German judge and Honorary Professor of Law

Evelyn Haas, born Evelyn Traeger (born 7 April 1949) is a German former First Senate Constitutional Court judge and current Honorary Professor of Law. She was the first woman to be elected to the Constitutional Court in Germany.

==Biography==
After receiving her doctorate in 1974, Haas became a judge in Lower Saxony. She was at the Administrative Court for ten months, then seconded to the local government in Wolfsburg. From 1982 to 1986 she was seconded as a research assistant at the Federal Government of Germany and from 1986 to 1990, a judge at the Higher Administrative Court of Lüneburg.

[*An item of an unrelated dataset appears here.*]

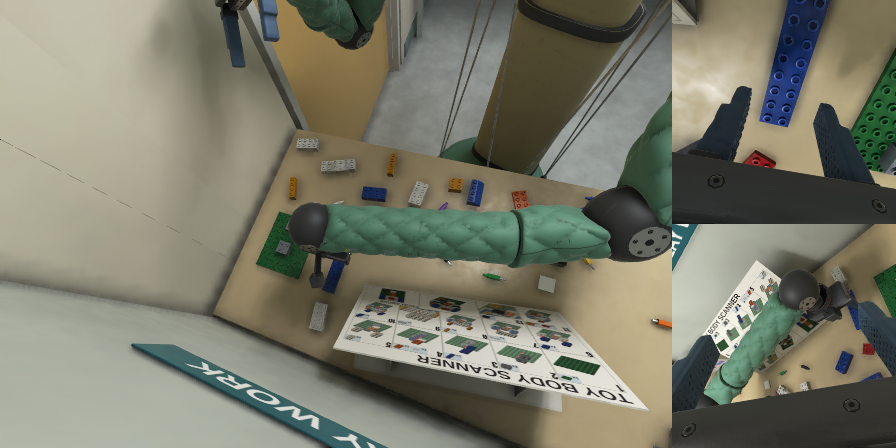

From 1987 to 1990 she was also Head of Unit in the Lower Saxony State Chancellery.

From September 1994 she was in the First Senate of the Bundesverfassungsgericht (Federal Constitutional Court of Germany). Her twelve-year term ended in 2006 and Wilhelm Schluckebier succeeded her.

She was responsible for certain areas of German tax law, development law, construction law, land law, the German expropriation law, land transport and urban development. She was a planning law specialist, except for environment law. She had input on several landmark case law decisions, sometimes dissenting from her colleagues.

With her departure, only one woman (Christine Hohmann-Dennhardt) sat on the German First Senate. This led to a debate about whether women are still at a disadvantage in the German legal system.

Since 2002 she has taught as an Honorary Professor at Eberhard-Karls-Universität, Tübingen.